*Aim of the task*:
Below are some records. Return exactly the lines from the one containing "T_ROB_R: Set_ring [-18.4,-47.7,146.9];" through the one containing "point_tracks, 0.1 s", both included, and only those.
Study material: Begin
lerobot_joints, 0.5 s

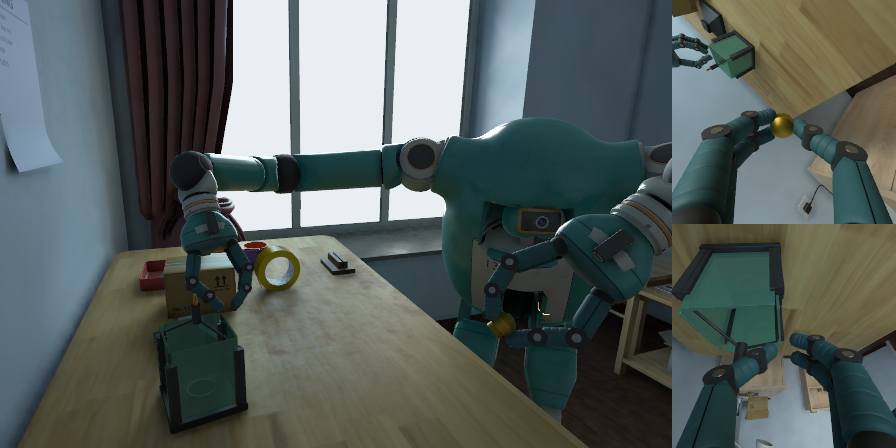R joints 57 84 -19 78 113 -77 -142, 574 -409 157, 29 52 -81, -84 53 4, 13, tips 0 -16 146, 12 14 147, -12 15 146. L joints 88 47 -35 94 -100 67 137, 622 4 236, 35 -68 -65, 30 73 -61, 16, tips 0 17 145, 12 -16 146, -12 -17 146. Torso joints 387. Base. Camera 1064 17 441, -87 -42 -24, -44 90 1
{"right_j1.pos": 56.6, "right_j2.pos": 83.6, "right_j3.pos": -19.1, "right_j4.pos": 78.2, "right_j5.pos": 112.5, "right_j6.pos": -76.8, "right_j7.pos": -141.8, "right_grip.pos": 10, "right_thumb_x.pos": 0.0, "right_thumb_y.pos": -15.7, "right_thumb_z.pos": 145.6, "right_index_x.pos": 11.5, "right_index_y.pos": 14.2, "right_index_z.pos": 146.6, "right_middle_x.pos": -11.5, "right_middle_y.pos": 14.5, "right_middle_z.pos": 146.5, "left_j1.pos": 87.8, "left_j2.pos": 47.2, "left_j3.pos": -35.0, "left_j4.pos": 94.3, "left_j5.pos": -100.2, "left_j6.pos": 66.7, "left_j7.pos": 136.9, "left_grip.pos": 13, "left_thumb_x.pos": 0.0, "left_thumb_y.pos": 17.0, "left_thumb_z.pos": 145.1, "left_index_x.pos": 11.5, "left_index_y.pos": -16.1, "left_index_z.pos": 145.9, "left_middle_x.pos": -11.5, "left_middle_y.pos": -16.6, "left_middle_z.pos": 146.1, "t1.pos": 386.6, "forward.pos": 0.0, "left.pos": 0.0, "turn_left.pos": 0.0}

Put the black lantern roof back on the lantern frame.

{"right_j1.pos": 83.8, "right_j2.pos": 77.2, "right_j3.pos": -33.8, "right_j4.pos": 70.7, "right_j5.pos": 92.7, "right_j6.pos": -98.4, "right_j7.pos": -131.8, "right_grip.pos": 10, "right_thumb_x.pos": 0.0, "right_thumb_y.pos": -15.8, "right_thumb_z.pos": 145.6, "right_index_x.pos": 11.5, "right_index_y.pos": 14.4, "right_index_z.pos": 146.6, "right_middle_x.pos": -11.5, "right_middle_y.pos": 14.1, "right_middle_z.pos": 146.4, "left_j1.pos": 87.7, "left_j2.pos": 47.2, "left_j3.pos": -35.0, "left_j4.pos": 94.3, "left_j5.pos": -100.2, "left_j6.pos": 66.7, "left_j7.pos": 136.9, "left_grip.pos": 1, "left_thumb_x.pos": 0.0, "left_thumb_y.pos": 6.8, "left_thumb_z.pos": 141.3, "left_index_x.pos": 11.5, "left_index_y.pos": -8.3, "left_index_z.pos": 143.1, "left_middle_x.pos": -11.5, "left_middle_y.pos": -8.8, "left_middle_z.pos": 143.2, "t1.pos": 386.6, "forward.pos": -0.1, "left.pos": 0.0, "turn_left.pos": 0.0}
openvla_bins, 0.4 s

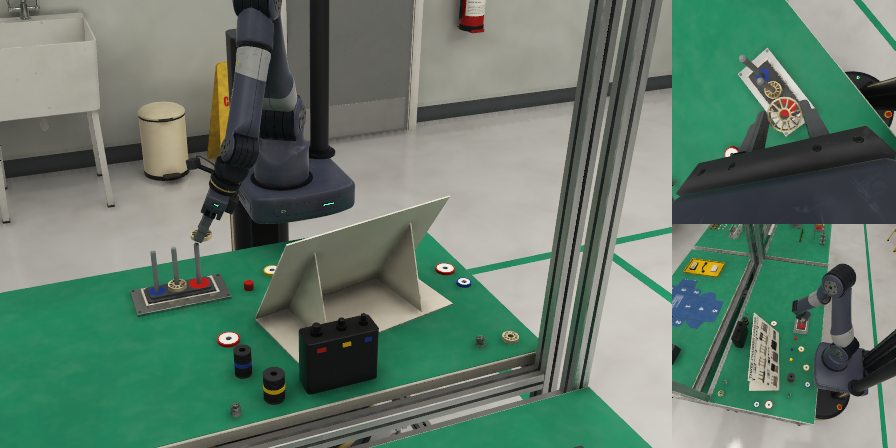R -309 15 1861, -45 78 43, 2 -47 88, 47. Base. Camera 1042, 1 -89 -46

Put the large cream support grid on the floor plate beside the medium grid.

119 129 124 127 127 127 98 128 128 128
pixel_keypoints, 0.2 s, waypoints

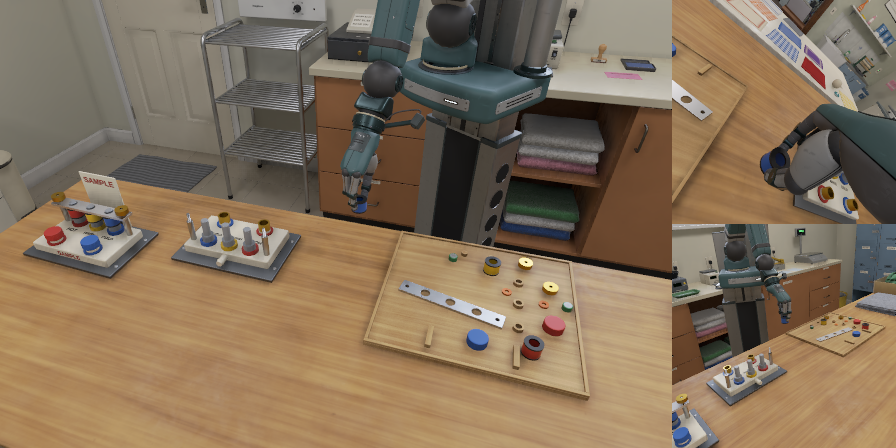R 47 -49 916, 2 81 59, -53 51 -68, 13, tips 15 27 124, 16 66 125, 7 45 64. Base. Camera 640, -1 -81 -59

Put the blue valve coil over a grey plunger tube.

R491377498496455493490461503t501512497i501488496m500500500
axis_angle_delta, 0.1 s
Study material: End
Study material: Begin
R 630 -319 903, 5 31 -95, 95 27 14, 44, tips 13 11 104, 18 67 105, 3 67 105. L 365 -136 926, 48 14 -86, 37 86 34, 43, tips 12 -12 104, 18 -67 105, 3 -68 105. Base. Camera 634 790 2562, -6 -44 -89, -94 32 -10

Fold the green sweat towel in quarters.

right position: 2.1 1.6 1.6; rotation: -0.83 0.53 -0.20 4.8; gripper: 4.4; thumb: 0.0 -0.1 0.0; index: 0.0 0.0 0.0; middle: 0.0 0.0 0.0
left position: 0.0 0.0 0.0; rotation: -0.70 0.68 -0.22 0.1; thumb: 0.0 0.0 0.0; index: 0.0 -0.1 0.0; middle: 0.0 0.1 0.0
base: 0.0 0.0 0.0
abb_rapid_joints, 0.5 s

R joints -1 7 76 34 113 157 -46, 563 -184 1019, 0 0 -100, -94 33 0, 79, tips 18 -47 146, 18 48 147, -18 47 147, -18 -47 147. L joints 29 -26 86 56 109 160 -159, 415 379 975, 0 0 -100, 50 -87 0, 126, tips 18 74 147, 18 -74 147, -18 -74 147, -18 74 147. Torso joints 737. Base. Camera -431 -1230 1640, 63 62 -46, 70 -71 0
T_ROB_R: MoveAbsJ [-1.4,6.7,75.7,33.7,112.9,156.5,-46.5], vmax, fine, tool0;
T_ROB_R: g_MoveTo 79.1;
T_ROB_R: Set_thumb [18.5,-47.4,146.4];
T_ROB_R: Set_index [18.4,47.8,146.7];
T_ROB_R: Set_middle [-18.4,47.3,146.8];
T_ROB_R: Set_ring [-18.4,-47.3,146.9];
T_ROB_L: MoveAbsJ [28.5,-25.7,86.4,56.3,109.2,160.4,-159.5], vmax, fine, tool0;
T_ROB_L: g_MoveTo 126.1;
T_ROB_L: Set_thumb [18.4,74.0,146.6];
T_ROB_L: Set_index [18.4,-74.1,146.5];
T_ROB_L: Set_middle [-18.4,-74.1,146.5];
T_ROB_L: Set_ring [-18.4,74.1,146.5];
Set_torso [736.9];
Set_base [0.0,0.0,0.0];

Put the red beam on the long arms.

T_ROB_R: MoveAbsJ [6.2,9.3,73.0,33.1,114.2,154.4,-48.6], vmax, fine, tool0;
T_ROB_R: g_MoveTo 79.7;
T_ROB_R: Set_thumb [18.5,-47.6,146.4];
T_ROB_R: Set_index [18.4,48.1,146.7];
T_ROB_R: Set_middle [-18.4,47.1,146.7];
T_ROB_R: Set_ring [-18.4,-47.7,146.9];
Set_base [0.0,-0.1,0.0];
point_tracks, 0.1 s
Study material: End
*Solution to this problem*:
T_ROB_R: Set_ring [-18.4,-47.7,146.9];
Set_base [0.0,-0.1,0.0];
point_tracks, 0.1 s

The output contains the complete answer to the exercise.